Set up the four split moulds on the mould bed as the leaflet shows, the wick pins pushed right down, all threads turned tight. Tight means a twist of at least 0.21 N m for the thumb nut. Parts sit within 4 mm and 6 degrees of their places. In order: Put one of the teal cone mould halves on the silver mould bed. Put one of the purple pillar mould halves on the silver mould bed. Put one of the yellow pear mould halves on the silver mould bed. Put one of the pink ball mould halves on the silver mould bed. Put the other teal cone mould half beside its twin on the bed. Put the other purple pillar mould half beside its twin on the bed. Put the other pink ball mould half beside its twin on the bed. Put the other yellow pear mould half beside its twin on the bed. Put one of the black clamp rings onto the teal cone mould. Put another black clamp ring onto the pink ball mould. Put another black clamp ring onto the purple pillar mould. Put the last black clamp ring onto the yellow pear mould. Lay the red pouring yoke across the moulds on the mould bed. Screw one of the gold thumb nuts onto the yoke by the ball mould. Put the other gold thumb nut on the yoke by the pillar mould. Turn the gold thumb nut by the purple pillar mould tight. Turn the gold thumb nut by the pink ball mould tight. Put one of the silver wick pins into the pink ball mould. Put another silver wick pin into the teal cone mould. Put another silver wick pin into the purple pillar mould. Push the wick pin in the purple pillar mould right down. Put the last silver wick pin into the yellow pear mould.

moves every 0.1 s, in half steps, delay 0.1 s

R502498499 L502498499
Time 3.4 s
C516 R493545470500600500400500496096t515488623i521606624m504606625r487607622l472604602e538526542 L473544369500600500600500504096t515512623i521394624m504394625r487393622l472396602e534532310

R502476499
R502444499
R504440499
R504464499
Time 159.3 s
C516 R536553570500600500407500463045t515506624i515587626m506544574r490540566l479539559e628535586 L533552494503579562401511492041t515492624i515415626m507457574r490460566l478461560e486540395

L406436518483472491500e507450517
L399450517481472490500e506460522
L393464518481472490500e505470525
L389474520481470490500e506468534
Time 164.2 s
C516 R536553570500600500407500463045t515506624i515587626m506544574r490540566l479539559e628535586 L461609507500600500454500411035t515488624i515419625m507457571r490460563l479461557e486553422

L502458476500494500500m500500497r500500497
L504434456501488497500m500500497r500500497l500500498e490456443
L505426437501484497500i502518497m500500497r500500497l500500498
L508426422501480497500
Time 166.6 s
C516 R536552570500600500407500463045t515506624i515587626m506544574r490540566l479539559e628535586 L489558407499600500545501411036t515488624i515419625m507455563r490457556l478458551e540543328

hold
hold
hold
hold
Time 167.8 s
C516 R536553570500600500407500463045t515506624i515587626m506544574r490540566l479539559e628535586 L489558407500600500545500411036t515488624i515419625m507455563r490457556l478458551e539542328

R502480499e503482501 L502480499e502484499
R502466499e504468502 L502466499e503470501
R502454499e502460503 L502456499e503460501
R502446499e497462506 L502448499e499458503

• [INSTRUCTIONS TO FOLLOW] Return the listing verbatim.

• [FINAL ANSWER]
Set up the four split moulds on the mould bed as the leaflet shows, the wick pins pushed right down, all threads turned tight. Tight means a twist of at least 0.21 N m for the thumb nut. Parts sit within 4 mm and 6 degrees of their places. In order: Put one of the teal cone mould halves on the silver mould bed. Put one of the purple pillar mould halves on the silver mould bed. Put one of the yellow pear mould halves on the silver mould bed. Put one of the pink ball mould halves on the silver mould bed. Put the other teal cone mould half beside its twin on the bed. Put the other purple pillar mould half beside its twin on the bed. Put the other pink ball mould half beside its twin on the bed. Put the other yellow pear mould half beside its twin on the bed. Put one of the black clamp rings onto the teal cone mould. Put another black clamp ring onto the pink ball mould. Put another black clamp ring onto the purple pillar mould. Put the last black clamp ring onto the yellow pear mould. Lay the red pouring yoke across the moulds on the mould bed. Screw one of the gold thumb nuts onto the yoke by the ball mould. Put the other gold thumb nut on the yoke by the pillar mould. Turn the gold thumb nut by the purple pillar mould tight. Turn the gold thumb nut by the pink ball mould tight. Put one of the silver wick pins into the pink ball mould. Put another silver wick pin into the teal cone mould. Put another silver wick pin into the purple pillar mould. Push the wick pin in the purple pillar mould right down. Put the last silver wick pin into the yellow pear mould.

moves every 0.1 s, in half steps, delay 0.1 s

R502498499 L502498499
Time 3.4 s
C516 R493545470500600500400500496096t515488623i521606624m504606625r487607622l472604602e538526542 L473544369500600500600500504096t515512623i521394624m504394625r487393622l472396602e534532310

R502476499
R502444499
R504440499
R504464499
Time 159.3 s
C516 R536553570500600500407500463045t515506624i515587626m506544574r490540566l479539559e628535586 L533552494503579562401511492041t515492624i515415626m507457574r490460566l478461560e486540395

L406436518483472491500e507450517
L399450517481472490500e506460522
L393464518481472490500e505470525
L389474520481470490500e506468534
Time 164.2 s
C516 R536553570500600500407500463045t515506624i515587626m506544574r490540566l479539559e628535586 L461609507500600500454500411035t515488624i515419625m507457571r490460563l479461557e486553422

L502458476500494500500m500500497r500500497
L504434456501488497500m500500497r500500497l500500498e490456443
L505426437501484497500i502518497m500500497r500500497l500500498
L508426422501480497500
Time 166.6 s
C516 R536552570500600500407500463045t515506624i515587626m506544574r490540566l479539559e628535586 L489558407499600500545501411036t515488624i515419625m507455563r490457556l478458551e540543328

hold
hold
hold
hold
Time 167.8 s
C516 R536553570500600500407500463045t515506624i515587626m506544574r490540566l479539559e628535586 L489558407500600500545500411036t515488624i515419625m507455563r490457556l478458551e539542328

R502480499e503482501 L502480499e502484499
R502466499e504468502 L502466499e503470501
R502454499e502460503 L502456499e503460501
R502446499e497462506 L502448499e499458503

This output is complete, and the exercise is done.